Tuesday, December 23, 2025
ADVT 
Interesting

As NBA returns, so must an NBA writer in early hot spot

Darpan News Desk The Canadian Press, 30 Jul, 2020 10:44 PM
  • As NBA returns, so must an NBA writer in early hot spot

I couldn’t wait to watch basketball in March.

The schedule in New York was as good as I could remember in my years covering the NBA for The Associated Press. Superstars Stephen Curry, Kawhi Leonard and James Harden would be here. So would the NBA champion Toronto Raptors and 1970 champion Knicks, for a 50th anniversary celebration.

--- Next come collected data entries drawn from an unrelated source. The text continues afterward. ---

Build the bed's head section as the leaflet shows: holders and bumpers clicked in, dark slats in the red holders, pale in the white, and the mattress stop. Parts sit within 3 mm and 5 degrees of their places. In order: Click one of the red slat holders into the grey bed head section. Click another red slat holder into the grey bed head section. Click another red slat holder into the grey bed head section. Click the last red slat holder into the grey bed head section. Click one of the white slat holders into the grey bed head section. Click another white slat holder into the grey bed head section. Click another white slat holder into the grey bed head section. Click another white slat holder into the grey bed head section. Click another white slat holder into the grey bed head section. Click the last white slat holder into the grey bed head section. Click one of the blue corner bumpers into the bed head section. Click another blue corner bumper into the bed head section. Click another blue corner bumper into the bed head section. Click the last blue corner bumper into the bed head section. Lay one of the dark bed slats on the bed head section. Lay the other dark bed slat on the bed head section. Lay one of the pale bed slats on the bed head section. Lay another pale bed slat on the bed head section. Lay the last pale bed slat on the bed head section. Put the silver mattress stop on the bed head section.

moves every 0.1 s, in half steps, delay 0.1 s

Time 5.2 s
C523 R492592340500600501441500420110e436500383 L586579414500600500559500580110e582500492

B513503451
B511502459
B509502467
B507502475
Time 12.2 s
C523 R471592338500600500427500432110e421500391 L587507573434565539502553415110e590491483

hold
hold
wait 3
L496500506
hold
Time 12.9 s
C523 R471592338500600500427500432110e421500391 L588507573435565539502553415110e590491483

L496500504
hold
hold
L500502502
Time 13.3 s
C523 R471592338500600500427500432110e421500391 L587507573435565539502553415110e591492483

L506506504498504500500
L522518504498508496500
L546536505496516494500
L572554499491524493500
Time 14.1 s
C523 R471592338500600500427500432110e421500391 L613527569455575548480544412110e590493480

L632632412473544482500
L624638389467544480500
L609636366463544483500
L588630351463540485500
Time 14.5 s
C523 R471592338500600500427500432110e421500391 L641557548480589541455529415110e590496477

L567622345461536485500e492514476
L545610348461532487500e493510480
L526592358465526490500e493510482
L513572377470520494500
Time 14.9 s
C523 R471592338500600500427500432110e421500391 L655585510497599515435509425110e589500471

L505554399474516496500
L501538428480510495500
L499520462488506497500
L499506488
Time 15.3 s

And with NCAA Tournament games at Madison Square Garden, I was going to cover March Madness for the first time since writing for UConn’s Daily Campus in 1995 when the Huskies won their first women’s title.

Just one problem: I was going to miss the game I wanted to see most.

Brooklyn was hosting San Antonio on March 6. Spurs coach Gregg Popovich, longtime NBA Commissioner David Stern and Kobe Bryant have been my three favourite interviews, because you could get something good but had to be good to get it. You could be enlightened. You could be embarrassed. You could get a geography lesson that goes viral with more than 17,000 views on YouTube.

Stern died Jan. 1. I wrote his obituary, then wiped away tears during a video tribute that night before a game at Madison Square Garden.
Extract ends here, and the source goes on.